The first Palawan off the Maine coast

My mother used to take us to Tod’s Point to swim and have a picnic on the beach. We had yummy sandwiches and hard-boiled eggs, usually followed by green grapes, and, if we were lucky, those sinful chocolate chip cookies.

Our salads were made with iceberg lettuce—the only kind of lettuce I knew. Years later, after my divorce and my move back to New York City, I rented a house in East Hampton with a friend who was a wonderful cook. We drove to the Green Thumb to buy our vegetables, and my job was to get the salad ingredients. When I returned triumphantly with the iceberg lettuce she was horrified, and opened my eyes to other possibilities. My mother served iceberg lettuce at her cookouts until she died. My husband, Alex, who loves iceberg lettuce, was always grateful.

In the summer, we went cruising off Maine in my father’s fifty-one-foot sloop, Palawan.. We stopped frequently at the islands that dot the coast. To cook hamburgers, we’d often place our patties on stones heated in a wood fire. We loved exploring these rocky islands and picking wild blueberries—and also bringing back messy bouquets of wild flowers for my mother. As it grew dark my father and other grownups would tell spine-tingling ghost stories by the flickering fire—stories that sometimes gave us nightmares. Sometimes, my father would create a path out of pieces of a torn-up newspaper, a “paper chase” leading to a pile of candies.
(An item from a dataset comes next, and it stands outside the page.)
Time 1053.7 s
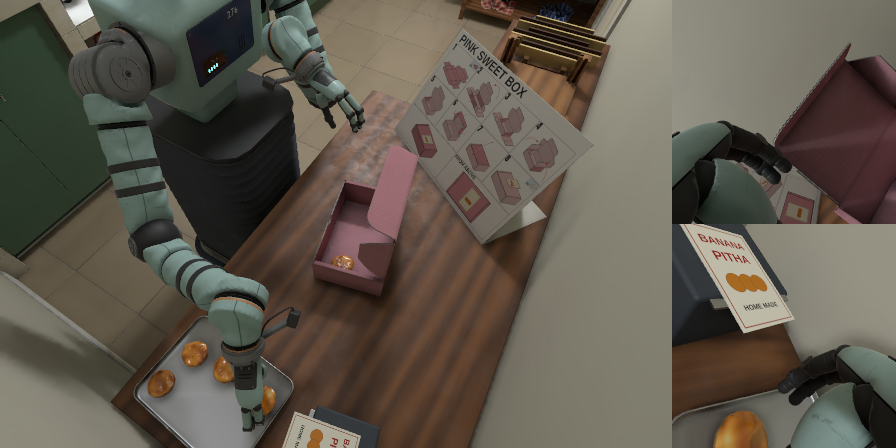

Jeannette at sea, with Mary Poppins and donuts

I gladly participated in all of these activities, but my happiest hours were spent reading. When I wasn’t immersed in a book, I often felt sad, lonely, and inadequate. All of my siblings seemed more at ease, more athletic, and more popular than I was. I felt I couldn’t share my feelings with my parents, as they thought if I wasn’t happy it was my own fault. I guess I was experiencing the first signs of the depression that would plague me for so much of my life, but I had no way of knowing that at the time. Books transported me to sunnier places and became an addiction as powerful as alcohol or drugs. Marcel Proust said, “There are perhaps no days of our childhood we lived so fully as those we spent with a favorite book.” This was especially true for me. I vastly preferred the world of my books to the life I was living.